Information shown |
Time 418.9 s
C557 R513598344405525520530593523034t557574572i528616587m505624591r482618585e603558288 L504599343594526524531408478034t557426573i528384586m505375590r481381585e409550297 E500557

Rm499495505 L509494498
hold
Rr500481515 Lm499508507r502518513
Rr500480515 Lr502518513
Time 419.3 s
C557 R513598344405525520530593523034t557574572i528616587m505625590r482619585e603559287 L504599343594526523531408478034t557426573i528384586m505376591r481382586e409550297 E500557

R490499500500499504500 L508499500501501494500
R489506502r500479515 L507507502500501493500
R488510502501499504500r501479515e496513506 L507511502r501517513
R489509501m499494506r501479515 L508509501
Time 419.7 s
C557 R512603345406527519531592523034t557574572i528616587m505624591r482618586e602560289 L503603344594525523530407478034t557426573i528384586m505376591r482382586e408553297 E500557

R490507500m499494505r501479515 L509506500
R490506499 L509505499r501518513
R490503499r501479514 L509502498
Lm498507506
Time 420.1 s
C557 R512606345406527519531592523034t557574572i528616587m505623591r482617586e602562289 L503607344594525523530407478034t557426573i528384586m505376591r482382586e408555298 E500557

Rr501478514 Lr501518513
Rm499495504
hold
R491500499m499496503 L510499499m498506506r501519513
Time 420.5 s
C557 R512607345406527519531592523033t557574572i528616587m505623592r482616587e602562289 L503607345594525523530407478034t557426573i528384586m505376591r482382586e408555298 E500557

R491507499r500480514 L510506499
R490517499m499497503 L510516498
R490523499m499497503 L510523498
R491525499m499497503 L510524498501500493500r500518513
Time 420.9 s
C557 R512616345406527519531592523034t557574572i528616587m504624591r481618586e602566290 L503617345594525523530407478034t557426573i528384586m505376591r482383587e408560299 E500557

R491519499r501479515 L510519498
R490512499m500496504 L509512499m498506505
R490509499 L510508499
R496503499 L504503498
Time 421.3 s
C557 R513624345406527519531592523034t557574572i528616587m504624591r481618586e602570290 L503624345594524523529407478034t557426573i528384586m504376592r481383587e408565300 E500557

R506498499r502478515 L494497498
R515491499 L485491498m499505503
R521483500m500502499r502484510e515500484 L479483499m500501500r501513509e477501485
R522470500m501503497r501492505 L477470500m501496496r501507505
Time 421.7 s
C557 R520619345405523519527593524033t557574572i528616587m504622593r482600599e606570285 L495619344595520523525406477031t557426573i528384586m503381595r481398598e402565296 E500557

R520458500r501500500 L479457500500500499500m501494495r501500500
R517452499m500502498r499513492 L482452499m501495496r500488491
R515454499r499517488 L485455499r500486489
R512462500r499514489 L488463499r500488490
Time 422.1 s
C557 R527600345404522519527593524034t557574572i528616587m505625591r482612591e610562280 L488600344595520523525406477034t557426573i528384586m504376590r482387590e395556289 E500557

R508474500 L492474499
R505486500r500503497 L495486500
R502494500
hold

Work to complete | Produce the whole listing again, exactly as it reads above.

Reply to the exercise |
Time 418.9 s
C557 R513598344405525520530593523034t557574572i528616587m505624591r482618585e603558288 L504599343594526524531408478034t557426573i528384586m505375590r481381585e409550297 E500557

Rm499495505 L509494498
hold
Rr500481515 Lm499508507r502518513
Rr500480515 Lr502518513
Time 419.3 s
C557 R513598344405525520530593523034t557574572i528616587m505625590r482619585e603559287 L504599343594526523531408478034t557426573i528384586m505376591r481382586e409550297 E500557

R490499500500499504500 L508499500501501494500
R489506502r500479515 L507507502500501493500
R488510502501499504500r501479515e496513506 L507511502r501517513
R489509501m499494506r501479515 L508509501
Time 419.7 s
C557 R512603345406527519531592523034t557574572i528616587m505624591r482618586e602560289 L503603344594525523530407478034t557426573i528384586m505376591r482382586e408553297 E500557

R490507500m499494505r501479515 L509506500
R490506499 L509505499r501518513
R490503499r501479514 L509502498
Lm498507506
Time 420.1 s
C557 R512606345406527519531592523034t557574572i528616587m505623591r482617586e602562289 L503607344594525523530407478034t557426573i528384586m505376591r482382586e408555298 E500557

Rr501478514 Lr501518513
Rm499495504
hold
R491500499m499496503 L510499499m498506506r501519513
Time 420.5 s
C557 R512607345406527519531592523033t557574572i528616587m505623592r482616587e602562289 L503607345594525523530407478034t557426573i528384586m505376591r482382586e408555298 E500557

R491507499r500480514 L510506499
R490517499m499497503 L510516498
R490523499m499497503 L510523498
R491525499m499497503 L510524498501500493500r500518513
Time 420.9 s
C557 R512616345406527519531592523034t557574572i528616587m504624591r481618586e602566290 L503617345594525523530407478034t557426573i528384586m505376591r482383587e408560299 E500557

R491519499r501479515 L510519498
R490512499m500496504 L509512499m498506505
R490509499 L510508499
R496503499 L504503498
Time 421.3 s
C557 R513624345406527519531592523034t557574572i528616587m504624591r481618586e602570290 L503624345594524523529407478034t557426573i528384586m504376592r481383587e408565300 E500557

R506498499r502478515 L494497498
R515491499 L485491498m499505503
R521483500m500502499r502484510e515500484 L479483499m500501500r501513509e477501485
R522470500m501503497r501492505 L477470500m501496496r501507505
Time 421.7 s
C557 R520619345405523519527593524033t557574572i528616587m504622593r482600599e606570285 L495619344595520523525406477031t557426573i528384586m503381595r481398598e402565296 E500557

R520458500r501500500 L479457500500500499500m501494495r501500500
R517452499m500502498r499513492 L482452499m501495496r500488491
R515454499r499517488 L485455499r500486489
R512462500r499514489 L488463499r500488490
Time 422.1 s
C557 R527600345404522519527593524034t557574572i528616587m505625591r482612591e610562280 L488600344595520523525406477034t557426573i528384586m504376590r482387590e395556289 E500557

R508474500 L492474499
R505486500r500503497 L495486500
R502494500
hold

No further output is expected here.